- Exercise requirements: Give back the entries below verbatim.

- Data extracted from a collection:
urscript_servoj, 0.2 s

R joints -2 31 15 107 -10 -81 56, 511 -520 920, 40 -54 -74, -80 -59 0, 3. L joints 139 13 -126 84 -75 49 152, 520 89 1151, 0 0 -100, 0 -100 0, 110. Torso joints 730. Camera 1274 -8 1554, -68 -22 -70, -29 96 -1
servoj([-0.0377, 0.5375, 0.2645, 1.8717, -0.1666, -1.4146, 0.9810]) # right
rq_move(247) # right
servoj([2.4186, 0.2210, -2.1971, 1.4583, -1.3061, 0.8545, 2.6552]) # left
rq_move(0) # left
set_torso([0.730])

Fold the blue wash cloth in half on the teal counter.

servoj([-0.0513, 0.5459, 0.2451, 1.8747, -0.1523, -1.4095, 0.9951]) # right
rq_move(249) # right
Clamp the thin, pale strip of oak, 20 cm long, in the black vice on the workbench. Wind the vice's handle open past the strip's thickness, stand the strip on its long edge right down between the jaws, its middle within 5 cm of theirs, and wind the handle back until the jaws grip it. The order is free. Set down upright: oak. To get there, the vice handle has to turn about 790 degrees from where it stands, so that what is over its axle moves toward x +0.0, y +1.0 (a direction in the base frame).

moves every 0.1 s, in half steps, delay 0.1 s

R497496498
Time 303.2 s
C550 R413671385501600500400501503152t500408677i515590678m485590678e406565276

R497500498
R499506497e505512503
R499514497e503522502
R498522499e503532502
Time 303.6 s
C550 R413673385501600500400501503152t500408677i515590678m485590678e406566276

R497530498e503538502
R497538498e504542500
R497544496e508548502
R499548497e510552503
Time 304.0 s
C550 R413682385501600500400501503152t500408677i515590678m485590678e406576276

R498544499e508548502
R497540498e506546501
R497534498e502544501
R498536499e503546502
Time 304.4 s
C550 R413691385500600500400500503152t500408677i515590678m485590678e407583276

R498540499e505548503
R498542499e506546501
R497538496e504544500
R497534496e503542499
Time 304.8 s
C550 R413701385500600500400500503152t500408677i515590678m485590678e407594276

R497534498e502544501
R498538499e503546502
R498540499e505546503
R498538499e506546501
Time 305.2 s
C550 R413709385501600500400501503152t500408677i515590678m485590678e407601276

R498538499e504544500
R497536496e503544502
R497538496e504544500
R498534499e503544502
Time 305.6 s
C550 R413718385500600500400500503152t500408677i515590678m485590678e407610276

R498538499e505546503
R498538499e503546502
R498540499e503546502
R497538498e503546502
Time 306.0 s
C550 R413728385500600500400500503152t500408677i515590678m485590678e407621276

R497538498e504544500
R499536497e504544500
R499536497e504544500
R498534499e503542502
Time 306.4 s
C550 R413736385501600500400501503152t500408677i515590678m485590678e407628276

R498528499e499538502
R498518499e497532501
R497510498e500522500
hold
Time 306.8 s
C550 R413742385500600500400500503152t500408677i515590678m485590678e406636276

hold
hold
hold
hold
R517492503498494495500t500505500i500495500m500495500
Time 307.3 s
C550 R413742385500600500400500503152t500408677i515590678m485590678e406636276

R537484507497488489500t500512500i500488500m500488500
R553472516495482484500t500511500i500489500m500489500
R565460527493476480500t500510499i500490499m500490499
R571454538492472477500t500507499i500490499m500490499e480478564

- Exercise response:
urscript_servoj, 0.2 s

R joints -2 31 15 107 -10 -81 56, 511 -520 920, 40 -54 -74, -80 -59 0, 3. L joints 139 13 -126 84 -75 49 152, 520 89 1151, 0 0 -100, 0 -100 0, 110. Torso joints 730. Camera 1274 -8 1554, -68 -22 -70, -29 96 -1
servoj([-0.0377, 0.5375, 0.2645, 1.8717, -0.1666, -1.4146, 0.9810]) # right
rq_move(247) # right
servoj([2.4186, 0.2210, -2.1971, 1.4583, -1.3061, 0.8545, 2.6552]) # left
rq_move(0) # left
set_torso([0.730])

Fold the blue wash cloth in half on the teal counter.

servoj([-0.0513, 0.5459, 0.2451, 1.8747, -0.1523, -1.4095, 0.9951]) # right
rq_move(249) # right
Clamp the thin, pale strip of oak, 20 cm long, in the black vice on the workbench. Wind the vice's handle open past the strip's thickness, stand the strip on its long edge right down between the jaws, its middle within 5 cm of theirs, and wind the handle back until the jaws grip it. The order is free. Set down upright: oak. To get there, the vice handle has to turn about 790 degrees from where it stands, so that what is over its axle moves toward x +0.0, y +1.0 (a direction in the base frame).

moves every 0.1 s, in half steps, delay 0.1 s

R497496498
Time 303.2 s
C550 R413671385501600500400501503152t500408677i515590678m485590678e406565276

R497500498
R499506497e505512503
R499514497e503522502
R498522499e503532502
Time 303.6 s
C550 R413673385501600500400501503152t500408677i515590678m485590678e406566276

R497530498e503538502
R497538498e504542500
R497544496e508548502
R499548497e510552503
Time 304.0 s
C550 R413682385501600500400501503152t500408677i515590678m485590678e406576276

R498544499e508548502
R497540498e506546501
R497534498e502544501
R498536499e503546502
Time 304.4 s
C550 R413691385500600500400500503152t500408677i515590678m485590678e407583276

R498540499e505548503
R498542499e506546501
R497538496e504544500
R497534496e503542499
Time 304.8 s
C550 R413701385500600500400500503152t500408677i515590678m485590678e407594276

R497534498e502544501
R498538499e503546502
R498540499e505546503
R498538499e506546501
Time 305.2 s
C550 R413709385501600500400501503152t500408677i515590678m485590678e407601276

R498538499e504544500
R497536496e503544502
R497538496e504544500
R498534499e503544502
Time 305.6 s
C550 R413718385500600500400500503152t500408677i515590678m485590678e407610276

R498538499e505546503
R498538499e503546502
R498540499e503546502
R497538498e503546502
Time 306.0 s
C550 R413728385500600500400500503152t500408677i515590678m485590678e407621276

R497538498e504544500
R499536497e504544500
R499536497e504544500
R498534499e503542502
Time 306.4 s
C550 R413736385501600500400501503152t500408677i515590678m485590678e407628276

R498528499e499538502
R498518499e497532501
R497510498e500522500
hold
Time 306.8 s
C550 R413742385500600500400500503152t500408677i515590678m485590678e406636276

hold
hold
hold
hold
R517492503498494495500t500505500i500495500m500495500
Time 307.3 s
C550 R413742385500600500400500503152t500408677i515590678m485590678e406636276

R537484507497488489500t500512500i500488500m500488500
R553472516495482484500t500511500i500489500m500489500
R565460527493476480500t500510499i500490499m500490499
R571454538492472477500t500507499i500490499m500490499e480478564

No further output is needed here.